Probably my biggest misgiving about Task Panes is that they encourage bad interaction design. Every PM wanted to design their feature as a Task Pane because they could have a brand new, clean rectangle to put their feature in. This makes their job easier and your experience, as a person using the software, worse. Every feature would whack away the Task Pane of the previous feature (because only one could be up at once.) Some of the Task Panes were quasi-wizards with multiple pages, some of them were really dialog boxes, some of them were just a menu of two commands with a bunch of explanatory text around them. No one really thought about the experience of how to reconcile all of the Task Panes--how to find related functionality in the old UI system, how to use two features at once, and the fact that ever single feature required its own huge rectangle. In just two releases, ending with Office 2003, we already stretched the limit of Task Panes as a manageable UI paradigm.
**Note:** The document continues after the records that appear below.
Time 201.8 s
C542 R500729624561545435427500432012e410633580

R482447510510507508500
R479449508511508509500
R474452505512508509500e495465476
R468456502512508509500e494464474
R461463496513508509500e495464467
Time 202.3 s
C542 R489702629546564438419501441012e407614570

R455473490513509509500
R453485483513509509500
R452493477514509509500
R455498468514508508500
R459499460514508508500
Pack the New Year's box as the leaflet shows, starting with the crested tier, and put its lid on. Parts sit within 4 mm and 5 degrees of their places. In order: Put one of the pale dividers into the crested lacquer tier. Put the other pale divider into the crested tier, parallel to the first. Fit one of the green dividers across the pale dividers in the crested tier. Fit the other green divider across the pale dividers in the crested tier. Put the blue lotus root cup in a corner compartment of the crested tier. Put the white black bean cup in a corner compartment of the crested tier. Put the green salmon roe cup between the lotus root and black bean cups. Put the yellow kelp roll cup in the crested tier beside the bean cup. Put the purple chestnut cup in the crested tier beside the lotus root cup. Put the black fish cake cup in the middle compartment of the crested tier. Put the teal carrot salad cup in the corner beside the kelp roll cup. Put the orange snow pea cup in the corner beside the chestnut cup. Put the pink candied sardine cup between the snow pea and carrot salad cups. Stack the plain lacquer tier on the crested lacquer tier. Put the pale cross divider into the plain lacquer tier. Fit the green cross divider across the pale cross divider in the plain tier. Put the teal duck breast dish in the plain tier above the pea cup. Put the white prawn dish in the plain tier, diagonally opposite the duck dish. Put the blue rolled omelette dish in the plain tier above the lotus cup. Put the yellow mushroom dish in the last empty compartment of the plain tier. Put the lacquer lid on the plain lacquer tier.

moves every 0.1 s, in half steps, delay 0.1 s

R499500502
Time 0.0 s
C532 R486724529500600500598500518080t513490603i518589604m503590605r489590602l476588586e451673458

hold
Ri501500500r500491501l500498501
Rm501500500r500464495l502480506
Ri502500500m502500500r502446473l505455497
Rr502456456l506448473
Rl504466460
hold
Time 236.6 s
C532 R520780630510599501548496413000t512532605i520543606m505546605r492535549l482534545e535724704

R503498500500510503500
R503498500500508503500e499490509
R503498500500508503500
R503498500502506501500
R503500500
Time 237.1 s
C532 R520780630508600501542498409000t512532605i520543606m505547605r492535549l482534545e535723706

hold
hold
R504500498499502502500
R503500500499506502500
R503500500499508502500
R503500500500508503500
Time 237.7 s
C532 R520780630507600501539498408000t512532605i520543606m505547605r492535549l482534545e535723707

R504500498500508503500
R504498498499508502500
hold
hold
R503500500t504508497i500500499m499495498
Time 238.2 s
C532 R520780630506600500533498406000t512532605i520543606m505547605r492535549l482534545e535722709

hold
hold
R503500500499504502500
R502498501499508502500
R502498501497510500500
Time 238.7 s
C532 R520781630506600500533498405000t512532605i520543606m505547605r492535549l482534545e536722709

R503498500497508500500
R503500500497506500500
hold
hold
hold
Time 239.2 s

When we started Office 2007, before any of the application teams really took it seriously that our team was going to deliver on a new UI (you know, healthy skepticism and all that), we looked at the early designs for some of the proposed features and realized that Office 2007 was going to have 10 times as many Task Panes as Office 2003, and it was just going cause a UI train wreck. I honestly believe we would have had to ship 100 Task Panes in Word 2007.

The Task Pane was the last attempt to find a way to scale old-style UI to programs as full-featured as Office. Although it was a successful stop-gap measure, it ran its course in only two versions. I'm reminded of Nathan Myhrvold's First Law of Software: "Software is a gas." Every time we add a new UI mechanism, it fills up. Because we only added and never renovated/reorganized/removed, complexity went up each release.

Office 2007 is our chance to build a new interaction foundation for the next decade of productivity software.